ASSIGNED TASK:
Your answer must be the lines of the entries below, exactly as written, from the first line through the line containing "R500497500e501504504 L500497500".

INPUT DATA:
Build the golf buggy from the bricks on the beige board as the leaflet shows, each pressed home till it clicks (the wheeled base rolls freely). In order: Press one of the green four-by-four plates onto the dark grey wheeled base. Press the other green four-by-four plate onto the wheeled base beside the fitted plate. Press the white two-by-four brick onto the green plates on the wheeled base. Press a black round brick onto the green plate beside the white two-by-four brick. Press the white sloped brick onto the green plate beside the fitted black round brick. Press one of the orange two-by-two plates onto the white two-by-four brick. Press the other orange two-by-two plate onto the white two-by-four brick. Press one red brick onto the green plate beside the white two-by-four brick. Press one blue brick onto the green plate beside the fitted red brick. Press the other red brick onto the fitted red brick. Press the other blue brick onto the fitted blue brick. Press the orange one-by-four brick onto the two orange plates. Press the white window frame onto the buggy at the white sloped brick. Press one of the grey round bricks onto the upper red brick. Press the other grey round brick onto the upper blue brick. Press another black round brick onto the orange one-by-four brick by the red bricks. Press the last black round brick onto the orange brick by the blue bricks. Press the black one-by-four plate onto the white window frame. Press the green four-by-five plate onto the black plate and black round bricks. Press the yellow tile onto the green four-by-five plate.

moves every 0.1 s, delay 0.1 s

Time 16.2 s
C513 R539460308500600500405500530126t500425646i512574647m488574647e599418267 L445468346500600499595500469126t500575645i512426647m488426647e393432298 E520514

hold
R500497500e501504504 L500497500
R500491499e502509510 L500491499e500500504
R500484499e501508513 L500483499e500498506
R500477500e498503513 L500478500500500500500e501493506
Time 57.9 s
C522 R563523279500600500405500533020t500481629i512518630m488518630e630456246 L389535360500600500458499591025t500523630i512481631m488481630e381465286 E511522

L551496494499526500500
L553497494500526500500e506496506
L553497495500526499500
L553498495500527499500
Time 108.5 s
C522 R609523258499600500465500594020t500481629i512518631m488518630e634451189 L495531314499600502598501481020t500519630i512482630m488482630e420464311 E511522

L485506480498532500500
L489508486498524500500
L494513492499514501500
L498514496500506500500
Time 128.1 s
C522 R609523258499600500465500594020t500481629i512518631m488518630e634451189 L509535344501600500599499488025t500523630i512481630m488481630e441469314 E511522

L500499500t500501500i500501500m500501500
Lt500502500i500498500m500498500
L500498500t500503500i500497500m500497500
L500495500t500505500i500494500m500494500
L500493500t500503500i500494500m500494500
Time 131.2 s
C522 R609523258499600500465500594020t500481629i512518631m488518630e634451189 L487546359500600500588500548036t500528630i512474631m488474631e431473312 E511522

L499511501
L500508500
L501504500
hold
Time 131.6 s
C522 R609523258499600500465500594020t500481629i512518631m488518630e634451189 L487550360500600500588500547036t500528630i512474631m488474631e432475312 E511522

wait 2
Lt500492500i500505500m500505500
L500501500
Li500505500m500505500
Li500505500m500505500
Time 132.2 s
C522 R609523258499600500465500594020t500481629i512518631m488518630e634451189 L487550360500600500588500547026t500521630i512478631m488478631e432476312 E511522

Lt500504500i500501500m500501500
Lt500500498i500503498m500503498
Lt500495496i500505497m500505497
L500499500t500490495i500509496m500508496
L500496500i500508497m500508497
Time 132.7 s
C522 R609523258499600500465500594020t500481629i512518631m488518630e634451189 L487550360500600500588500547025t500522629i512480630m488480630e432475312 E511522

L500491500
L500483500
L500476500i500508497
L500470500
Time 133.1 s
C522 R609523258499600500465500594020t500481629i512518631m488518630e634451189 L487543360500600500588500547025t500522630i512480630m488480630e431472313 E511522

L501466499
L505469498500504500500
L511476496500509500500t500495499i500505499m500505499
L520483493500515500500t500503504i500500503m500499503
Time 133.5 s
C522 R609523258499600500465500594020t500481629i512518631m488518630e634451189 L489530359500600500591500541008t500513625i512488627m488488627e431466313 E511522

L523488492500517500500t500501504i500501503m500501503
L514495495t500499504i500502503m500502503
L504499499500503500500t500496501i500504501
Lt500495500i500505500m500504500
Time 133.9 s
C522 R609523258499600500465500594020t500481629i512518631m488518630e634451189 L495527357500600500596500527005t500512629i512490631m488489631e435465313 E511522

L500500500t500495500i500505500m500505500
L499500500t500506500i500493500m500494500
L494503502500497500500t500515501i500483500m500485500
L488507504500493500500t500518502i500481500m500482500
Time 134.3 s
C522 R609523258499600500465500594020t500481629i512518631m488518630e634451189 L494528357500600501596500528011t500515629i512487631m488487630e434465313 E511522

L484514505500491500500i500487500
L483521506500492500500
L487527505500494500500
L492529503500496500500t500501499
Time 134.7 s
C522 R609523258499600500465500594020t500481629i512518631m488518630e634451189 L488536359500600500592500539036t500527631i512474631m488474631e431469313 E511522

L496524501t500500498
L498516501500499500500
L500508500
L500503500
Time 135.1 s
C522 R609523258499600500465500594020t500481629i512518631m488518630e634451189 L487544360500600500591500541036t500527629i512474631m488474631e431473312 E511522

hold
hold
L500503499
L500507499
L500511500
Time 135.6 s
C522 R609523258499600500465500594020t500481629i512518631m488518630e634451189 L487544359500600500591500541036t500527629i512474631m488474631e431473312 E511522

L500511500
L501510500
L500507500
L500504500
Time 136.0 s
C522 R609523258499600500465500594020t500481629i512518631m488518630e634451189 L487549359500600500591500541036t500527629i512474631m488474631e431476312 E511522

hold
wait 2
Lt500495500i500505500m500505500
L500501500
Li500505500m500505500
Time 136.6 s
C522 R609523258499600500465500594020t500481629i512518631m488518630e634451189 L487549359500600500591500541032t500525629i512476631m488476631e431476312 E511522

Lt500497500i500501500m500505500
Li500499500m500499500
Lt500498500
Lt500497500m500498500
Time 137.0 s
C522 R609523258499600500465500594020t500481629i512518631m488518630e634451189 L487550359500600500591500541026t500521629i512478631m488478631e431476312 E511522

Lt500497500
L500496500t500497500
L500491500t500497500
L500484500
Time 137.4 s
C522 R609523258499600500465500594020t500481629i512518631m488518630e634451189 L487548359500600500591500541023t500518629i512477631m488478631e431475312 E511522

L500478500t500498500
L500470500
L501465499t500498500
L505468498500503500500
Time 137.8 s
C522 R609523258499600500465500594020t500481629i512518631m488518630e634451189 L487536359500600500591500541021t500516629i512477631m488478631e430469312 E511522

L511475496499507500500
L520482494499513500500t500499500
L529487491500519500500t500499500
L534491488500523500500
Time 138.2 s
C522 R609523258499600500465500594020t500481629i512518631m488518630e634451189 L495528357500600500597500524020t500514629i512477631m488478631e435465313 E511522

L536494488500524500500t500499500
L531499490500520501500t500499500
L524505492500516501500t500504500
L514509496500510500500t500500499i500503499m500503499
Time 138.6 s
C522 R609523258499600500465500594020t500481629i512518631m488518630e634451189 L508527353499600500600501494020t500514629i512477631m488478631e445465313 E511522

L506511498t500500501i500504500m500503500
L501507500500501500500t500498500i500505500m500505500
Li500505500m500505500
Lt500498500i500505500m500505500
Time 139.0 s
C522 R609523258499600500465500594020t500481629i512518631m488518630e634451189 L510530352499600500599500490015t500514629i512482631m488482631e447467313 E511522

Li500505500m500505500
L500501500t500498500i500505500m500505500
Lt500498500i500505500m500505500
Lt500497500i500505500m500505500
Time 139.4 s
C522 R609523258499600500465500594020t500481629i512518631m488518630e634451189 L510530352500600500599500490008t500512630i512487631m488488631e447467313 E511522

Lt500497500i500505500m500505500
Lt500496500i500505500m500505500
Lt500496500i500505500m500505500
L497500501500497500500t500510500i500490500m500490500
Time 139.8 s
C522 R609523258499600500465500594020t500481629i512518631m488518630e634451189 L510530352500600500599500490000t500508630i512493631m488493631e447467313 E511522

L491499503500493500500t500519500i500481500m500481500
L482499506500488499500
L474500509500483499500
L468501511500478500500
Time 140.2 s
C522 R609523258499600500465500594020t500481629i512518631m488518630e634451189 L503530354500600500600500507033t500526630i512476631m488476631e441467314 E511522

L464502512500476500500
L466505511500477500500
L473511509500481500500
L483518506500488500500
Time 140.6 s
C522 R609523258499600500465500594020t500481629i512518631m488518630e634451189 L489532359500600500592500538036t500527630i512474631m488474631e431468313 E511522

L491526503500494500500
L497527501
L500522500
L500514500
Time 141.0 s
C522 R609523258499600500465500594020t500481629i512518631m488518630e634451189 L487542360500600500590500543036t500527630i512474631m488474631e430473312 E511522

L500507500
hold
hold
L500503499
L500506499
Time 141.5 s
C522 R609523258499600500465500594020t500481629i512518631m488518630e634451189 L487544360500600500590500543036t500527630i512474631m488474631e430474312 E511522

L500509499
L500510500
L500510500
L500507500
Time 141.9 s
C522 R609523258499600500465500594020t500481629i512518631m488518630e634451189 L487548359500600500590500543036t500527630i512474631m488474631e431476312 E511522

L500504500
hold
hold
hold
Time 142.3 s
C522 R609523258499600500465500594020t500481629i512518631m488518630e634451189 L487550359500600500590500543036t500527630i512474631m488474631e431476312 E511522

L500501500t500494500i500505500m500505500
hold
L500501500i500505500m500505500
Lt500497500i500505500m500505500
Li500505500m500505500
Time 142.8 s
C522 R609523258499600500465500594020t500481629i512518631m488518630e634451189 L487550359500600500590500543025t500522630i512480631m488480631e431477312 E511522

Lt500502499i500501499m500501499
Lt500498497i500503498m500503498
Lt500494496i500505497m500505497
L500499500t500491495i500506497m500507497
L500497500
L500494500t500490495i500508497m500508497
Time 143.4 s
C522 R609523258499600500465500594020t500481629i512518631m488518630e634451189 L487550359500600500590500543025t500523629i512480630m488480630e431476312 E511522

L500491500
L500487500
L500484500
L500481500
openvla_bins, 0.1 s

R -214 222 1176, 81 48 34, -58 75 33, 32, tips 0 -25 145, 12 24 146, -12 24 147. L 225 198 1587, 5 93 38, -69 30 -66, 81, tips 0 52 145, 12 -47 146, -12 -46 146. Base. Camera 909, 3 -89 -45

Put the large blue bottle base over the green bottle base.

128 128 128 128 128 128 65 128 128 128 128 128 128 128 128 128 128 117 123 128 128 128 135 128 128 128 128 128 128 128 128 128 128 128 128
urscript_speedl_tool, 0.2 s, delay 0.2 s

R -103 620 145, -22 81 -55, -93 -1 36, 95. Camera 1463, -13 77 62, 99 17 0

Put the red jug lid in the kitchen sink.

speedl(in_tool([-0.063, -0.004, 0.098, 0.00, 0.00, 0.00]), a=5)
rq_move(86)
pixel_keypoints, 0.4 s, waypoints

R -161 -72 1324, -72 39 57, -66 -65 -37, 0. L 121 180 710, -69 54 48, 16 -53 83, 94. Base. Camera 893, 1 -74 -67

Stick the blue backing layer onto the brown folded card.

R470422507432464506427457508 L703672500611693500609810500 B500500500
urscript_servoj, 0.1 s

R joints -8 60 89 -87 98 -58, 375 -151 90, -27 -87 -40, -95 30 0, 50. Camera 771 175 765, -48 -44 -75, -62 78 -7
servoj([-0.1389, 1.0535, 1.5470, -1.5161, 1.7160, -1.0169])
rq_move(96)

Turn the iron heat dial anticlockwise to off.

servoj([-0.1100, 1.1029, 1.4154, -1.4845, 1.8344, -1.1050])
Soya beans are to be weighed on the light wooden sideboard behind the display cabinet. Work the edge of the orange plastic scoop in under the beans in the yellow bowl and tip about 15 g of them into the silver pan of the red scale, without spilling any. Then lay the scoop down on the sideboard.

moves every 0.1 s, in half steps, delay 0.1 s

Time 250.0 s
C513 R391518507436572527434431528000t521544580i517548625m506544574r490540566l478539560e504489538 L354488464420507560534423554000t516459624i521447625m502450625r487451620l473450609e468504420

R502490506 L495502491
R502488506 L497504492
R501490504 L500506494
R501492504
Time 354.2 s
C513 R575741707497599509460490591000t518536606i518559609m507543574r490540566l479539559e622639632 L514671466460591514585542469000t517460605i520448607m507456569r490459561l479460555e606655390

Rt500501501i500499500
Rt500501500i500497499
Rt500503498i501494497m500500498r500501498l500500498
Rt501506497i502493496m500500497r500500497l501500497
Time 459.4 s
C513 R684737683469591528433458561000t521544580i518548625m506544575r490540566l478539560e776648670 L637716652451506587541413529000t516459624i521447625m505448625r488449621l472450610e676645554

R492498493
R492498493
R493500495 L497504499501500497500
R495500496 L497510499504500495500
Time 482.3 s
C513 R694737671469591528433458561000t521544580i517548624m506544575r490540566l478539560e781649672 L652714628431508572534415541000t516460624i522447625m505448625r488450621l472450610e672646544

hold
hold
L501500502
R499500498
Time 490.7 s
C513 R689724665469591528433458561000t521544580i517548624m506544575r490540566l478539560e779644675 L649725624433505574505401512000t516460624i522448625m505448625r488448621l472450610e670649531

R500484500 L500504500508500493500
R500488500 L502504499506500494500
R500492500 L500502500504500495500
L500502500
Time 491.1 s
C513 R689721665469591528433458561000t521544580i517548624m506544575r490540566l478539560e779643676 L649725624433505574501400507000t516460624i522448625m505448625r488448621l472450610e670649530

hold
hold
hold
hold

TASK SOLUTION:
Build the golf buggy from the bricks on the beige board as the leaflet shows, each pressed home till it clicks (the wheeled base rolls freely). In order: Press one of the green four-by-four plates onto the dark grey wheeled base. Press the other green four-by-four plate onto the wheeled base beside the fitted plate. Press the white two-by-four brick onto the green plates on the wheeled base. Press a black round brick onto the green plate beside the white two-by-four brick. Press the white sloped brick onto the green plate beside the fitted black round brick. Press one of the orange two-by-two plates onto the white two-by-four brick. Press the other orange two-by-two plate onto the white two-by-four brick. Press one red brick onto the green plate beside the white two-by-four brick. Press one blue brick onto the green plate beside the fitted red brick. Press the other red brick onto the fitted red brick. Press the other blue brick onto the fitted blue brick. Press the orange one-by-four brick onto the two orange plates. Press the white window frame onto the buggy at the white sloped brick. Press one of the grey round bricks onto the upper red brick. Press the other grey round brick onto the upper blue brick. Press another black round brick onto the orange one-by-four brick by the red bricks. Press the last black round brick onto the orange brick by the blue bricks. Press the black one-by-four plate onto the white window frame. Press the green four-by-five plate onto the black plate and black round bricks. Press the yellow tile onto the green four-by-five plate.

moves every 0.1 s, delay 0.1 s

Time 16.2 s
C513 R539460308500600500405500530126t500425646i512574647m488574647e599418267 L445468346500600499595500469126t500575645i512426647m488426647e393432298 E520514

hold
R500497500e501504504 L500497500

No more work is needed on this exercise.